Let’s differentiate this function twice, and force it to match \(f''(a)\) at \(x=a\text{.}\)

\begin{align*} p_2(x) \amp= \fillinmath{XXX}(x-a)^2+f'(a)(x-a)+f(a)\\ p_2'(x) \amp = 2(\fillinmath{XXX})(x-a)+f'(a)\\ p_2''(x) \amp = 2(\fillinmath{XXX} ) \end{align*}

What do we need to fill in the blank to make this match \(f''(a)\text{?}\)

\begin{align*} p_2''(x) \amp = 2\left(\frac{f''(a)}{2}\right) \\ \amp = f''(a) \end{align*}

So we get:

\begin{equation*} p_2(x) = \frac{f''(a)}{2}(x-a)^2+f'(a)(x-a)+f(a)\text{.} \end{equation*}

What if we wanted a higher degree? Like, \(p_3(x)\text{?}\) Let’s repeat the same process and see what happens!

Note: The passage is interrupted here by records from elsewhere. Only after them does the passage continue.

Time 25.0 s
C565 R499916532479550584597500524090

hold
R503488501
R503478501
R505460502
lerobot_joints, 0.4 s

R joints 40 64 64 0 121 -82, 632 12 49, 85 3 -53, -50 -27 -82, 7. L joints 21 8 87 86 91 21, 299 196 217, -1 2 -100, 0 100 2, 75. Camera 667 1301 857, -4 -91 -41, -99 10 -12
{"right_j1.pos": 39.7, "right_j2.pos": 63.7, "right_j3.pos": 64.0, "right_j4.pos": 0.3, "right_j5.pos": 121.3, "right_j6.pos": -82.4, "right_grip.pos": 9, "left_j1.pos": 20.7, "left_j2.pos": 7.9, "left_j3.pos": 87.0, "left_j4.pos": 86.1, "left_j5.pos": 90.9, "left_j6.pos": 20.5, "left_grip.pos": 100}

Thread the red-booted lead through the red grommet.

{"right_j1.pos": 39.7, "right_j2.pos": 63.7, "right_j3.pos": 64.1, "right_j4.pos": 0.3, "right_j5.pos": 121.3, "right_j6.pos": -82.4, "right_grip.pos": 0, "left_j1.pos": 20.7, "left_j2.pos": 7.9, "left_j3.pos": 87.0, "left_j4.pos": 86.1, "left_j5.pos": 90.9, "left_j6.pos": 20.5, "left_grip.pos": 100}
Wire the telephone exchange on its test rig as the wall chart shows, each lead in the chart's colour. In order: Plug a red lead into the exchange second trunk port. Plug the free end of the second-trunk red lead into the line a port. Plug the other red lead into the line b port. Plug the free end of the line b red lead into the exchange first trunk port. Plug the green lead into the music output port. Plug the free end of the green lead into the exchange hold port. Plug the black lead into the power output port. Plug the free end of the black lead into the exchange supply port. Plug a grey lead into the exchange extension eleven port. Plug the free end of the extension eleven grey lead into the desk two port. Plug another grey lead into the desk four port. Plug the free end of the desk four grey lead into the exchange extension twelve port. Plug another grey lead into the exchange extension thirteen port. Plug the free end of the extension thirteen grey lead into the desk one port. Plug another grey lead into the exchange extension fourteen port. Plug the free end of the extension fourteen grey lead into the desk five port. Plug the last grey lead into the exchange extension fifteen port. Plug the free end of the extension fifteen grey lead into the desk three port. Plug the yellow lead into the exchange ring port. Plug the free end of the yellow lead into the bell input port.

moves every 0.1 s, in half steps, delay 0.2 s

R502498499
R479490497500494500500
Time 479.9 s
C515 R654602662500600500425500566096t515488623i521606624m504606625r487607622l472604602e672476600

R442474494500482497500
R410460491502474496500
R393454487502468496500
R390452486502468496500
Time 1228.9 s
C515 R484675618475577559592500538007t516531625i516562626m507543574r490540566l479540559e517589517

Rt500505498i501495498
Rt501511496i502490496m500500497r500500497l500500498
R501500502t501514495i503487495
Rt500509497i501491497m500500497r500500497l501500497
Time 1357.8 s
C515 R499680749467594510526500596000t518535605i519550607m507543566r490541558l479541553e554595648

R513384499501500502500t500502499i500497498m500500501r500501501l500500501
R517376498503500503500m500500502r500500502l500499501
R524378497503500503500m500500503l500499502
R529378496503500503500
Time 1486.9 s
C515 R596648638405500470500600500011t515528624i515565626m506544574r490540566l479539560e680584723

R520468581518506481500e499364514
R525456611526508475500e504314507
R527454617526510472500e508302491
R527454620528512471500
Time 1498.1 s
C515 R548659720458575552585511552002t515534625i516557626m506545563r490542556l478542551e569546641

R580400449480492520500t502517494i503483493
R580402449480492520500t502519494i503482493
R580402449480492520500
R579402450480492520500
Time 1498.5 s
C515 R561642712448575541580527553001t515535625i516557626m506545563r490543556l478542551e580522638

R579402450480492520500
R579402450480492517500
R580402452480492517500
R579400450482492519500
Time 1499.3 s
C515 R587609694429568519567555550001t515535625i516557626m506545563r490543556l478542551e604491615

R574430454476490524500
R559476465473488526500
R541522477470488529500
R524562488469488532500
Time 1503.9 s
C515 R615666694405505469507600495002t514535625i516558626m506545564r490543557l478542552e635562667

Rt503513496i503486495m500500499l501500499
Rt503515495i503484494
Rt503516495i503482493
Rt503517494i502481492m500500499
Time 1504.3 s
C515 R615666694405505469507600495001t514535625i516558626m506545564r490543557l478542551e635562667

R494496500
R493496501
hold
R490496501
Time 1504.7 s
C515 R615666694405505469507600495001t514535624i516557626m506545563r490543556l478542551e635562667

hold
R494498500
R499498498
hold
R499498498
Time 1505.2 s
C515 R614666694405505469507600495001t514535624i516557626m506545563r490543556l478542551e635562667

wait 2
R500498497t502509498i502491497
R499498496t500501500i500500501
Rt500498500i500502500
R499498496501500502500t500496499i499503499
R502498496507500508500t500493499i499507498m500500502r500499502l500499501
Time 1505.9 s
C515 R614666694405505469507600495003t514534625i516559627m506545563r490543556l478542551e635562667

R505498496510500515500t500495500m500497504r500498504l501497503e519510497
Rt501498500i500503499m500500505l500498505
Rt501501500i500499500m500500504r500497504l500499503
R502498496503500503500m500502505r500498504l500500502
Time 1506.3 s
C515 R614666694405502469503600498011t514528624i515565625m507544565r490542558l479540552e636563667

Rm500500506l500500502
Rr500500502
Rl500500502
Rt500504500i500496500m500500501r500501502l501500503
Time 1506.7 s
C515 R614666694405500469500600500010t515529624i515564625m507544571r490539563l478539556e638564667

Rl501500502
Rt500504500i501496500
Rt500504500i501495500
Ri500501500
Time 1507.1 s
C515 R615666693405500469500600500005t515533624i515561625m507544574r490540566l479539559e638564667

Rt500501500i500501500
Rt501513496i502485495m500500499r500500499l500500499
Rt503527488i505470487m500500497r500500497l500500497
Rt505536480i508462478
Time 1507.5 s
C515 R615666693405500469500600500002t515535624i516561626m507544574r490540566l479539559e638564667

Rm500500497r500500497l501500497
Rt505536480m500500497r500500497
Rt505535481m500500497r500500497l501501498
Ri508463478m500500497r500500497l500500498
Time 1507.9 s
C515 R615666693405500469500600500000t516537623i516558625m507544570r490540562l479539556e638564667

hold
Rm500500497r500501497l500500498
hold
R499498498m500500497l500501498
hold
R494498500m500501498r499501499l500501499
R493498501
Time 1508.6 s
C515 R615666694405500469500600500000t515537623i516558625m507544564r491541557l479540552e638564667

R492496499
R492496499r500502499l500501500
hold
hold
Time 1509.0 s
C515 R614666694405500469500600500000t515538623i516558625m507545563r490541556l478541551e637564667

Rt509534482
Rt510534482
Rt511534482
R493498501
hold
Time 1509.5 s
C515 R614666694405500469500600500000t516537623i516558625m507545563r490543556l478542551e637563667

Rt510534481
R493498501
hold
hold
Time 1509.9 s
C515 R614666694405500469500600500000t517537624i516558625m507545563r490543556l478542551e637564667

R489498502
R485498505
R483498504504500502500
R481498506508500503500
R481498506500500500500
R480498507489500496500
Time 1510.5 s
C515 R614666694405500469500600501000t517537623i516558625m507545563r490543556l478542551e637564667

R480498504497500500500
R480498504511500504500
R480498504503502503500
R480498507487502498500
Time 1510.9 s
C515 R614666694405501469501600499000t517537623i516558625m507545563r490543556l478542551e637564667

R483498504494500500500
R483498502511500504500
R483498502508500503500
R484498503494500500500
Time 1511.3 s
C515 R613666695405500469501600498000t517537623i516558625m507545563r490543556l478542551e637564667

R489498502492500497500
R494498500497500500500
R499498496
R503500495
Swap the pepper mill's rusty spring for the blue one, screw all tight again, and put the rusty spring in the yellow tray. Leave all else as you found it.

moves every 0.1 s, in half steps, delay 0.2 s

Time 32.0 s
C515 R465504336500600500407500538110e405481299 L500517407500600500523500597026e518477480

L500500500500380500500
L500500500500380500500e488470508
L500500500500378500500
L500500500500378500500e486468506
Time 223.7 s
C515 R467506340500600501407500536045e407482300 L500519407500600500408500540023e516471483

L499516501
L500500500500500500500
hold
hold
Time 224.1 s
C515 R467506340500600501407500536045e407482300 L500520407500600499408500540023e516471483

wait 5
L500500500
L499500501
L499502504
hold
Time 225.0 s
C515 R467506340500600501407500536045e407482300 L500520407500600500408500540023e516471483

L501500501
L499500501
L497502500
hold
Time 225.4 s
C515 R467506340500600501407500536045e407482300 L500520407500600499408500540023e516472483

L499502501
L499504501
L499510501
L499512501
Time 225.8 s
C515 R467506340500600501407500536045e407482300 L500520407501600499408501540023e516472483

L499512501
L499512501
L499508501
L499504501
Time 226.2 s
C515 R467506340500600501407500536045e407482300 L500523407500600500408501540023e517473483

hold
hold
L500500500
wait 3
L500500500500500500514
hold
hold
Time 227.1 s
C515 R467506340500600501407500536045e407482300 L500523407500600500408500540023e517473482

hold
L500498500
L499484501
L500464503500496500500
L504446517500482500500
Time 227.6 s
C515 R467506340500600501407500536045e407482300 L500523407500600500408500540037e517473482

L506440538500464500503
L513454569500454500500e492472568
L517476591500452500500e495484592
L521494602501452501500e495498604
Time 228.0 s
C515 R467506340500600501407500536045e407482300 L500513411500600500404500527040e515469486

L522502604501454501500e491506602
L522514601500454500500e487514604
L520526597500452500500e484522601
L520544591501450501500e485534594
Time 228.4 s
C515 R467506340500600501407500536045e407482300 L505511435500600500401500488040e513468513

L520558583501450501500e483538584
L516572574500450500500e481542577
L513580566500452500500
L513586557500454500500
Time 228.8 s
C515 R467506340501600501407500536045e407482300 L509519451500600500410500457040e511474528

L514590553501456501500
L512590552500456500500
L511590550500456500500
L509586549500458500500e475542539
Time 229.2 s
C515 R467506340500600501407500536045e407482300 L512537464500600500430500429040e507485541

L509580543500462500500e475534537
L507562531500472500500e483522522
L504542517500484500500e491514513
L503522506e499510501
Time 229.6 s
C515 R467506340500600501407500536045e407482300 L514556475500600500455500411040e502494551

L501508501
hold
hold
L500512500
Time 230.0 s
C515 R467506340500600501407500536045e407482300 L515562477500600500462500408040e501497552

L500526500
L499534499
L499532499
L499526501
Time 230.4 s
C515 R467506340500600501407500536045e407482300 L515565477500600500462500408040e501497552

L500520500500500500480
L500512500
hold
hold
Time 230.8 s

\begin{align*} p_3(x) \amp = \fillinmath{XXX}(x-a)^3 + \frac{f''(a)}{2}(x-a)^2+f'(a)(x-a)+f(a)\\ p_3'(x) \amp = 3 (\fillinmath{XXX})(x-a)^2+f''(a)(x-a)+f'(a)\\ p_3''(x) \amp = 3(2)(\fillinmath{XXX})(x-a)+f''(a)\\ p_3'''(x) \amp = 3(2)(\fillinmath{XXX}) \end{align*}

If we, again, want this third derivative to match \(f'''(a)\) (so that the rate at which the slope changes as we move away from the center changes in the same way that it does on \(f\text{...}\)whew, that is going to be hard to interpret!), then we need to fill the blank in with \(\dfrac{f'''(a)}{3(2)}\text{.}\)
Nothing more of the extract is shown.